Vi è mai capitato di aprire un libro, leggerne le prime pagine e avere l'impressione di aver spalancato una finestra; per poi sentire sul viso un'aria fresca, piacevole e primaverile?...
Pubblichiamo la recensione di Domenico Astuti a “Shantaram” di Gregory David Roberts per l’accuratezza dell’analisi e la passione con cui rende la bellezza dell’opera

Vi è mai capitato di aprire un libro, leggerne le prime pagine e avere l’impressione di aver spalancato una finestra; per poi sentire sul viso un’aria fresca, piacevole e primaverile? Un’aria che avevate dimenticato e quasi non ne ricordavate l’esistenza.
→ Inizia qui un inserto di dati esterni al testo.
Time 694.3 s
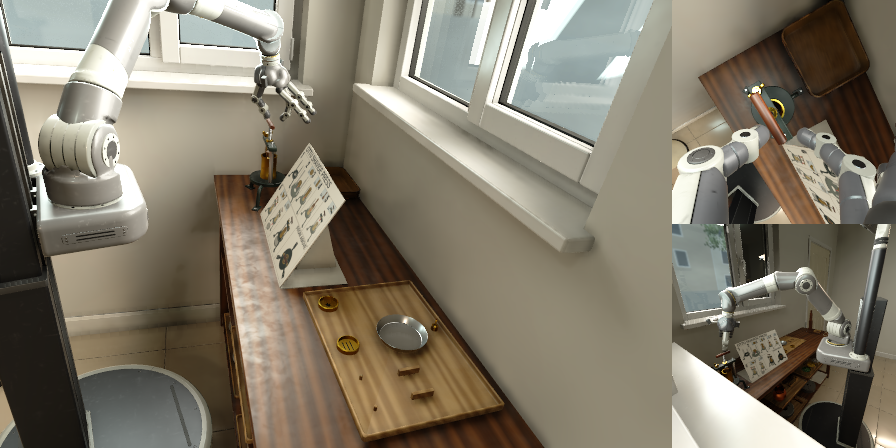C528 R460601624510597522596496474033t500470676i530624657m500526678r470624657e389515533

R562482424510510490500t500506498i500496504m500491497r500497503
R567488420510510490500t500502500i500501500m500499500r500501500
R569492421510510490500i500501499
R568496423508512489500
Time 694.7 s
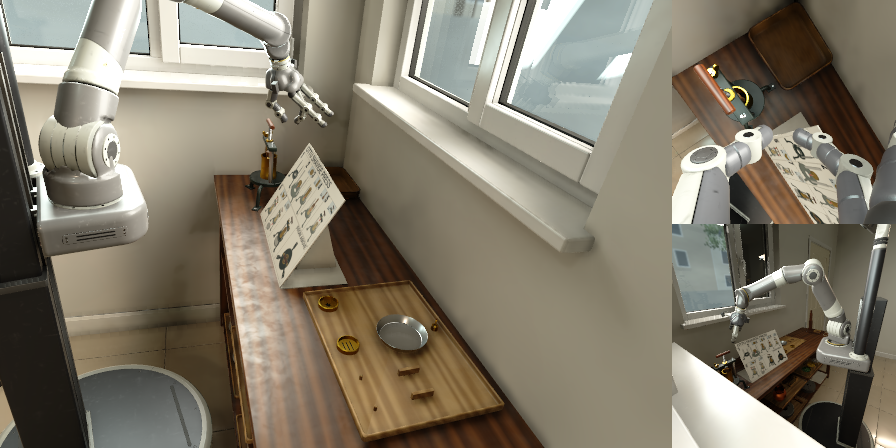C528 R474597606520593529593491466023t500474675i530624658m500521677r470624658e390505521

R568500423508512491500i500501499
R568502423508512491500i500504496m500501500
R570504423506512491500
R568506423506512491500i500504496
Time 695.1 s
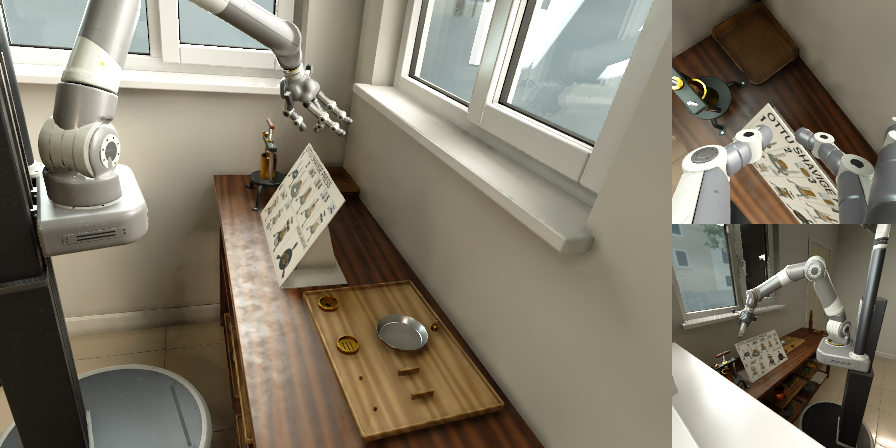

Questo romanzo di una vita ci ha dato proprio questa piacevole sensazione. Ed anche le 1165 pagine che abbiamo avuto davanti agli occhi – e che ci hanno un po’ spaventato: ma è da tempo che riteniamo che un romanzo non possa essere più lungo di trecento pagine se non vuole essere autoreferenziale, egotista e torrenziale– si sono volatilizzate con una leggerezza piacevole. E’ raro in questo nuovo secolo, in cui la letteratura, il cinema e le arti in generale soffrono di una certa claustrofobia estetica, umana e morale, aver trovato questo romanzo ‘epico’ australiano che racconta errori e orrori fatti e osservati da un piccolo essere umano fragile ma mai domo o sconfitto. In fondo, passando dal ruolo del fuggiasco ricercato, a medico improvvisato per poveri e indigenti in un faticente slum di Bombay, diventando un attore nel film di Bollywood, ad essere un amico di mafiosi e giungendo persino a trovarsi combattente con i mujahideen islamici in Afghanistan e in Pakistan, il nostro Shantaram non fa altro che un viaggio dantesco alla ricerca della riconciliazione con se stesso e dei suoi errori giovanili; del voler rimanere coerente verso il bisogno di credere in qualcosa e forse della ricerca disperata di una figura paterna. Cosa è in fondo un rivoluzionario degli Anni Settanta se non colui che ha ‘negato’ il padre – sistema sociale, a volte lo ha ucciso e purtroppo, in qualche caso facendolo, ha ucciso se stesso?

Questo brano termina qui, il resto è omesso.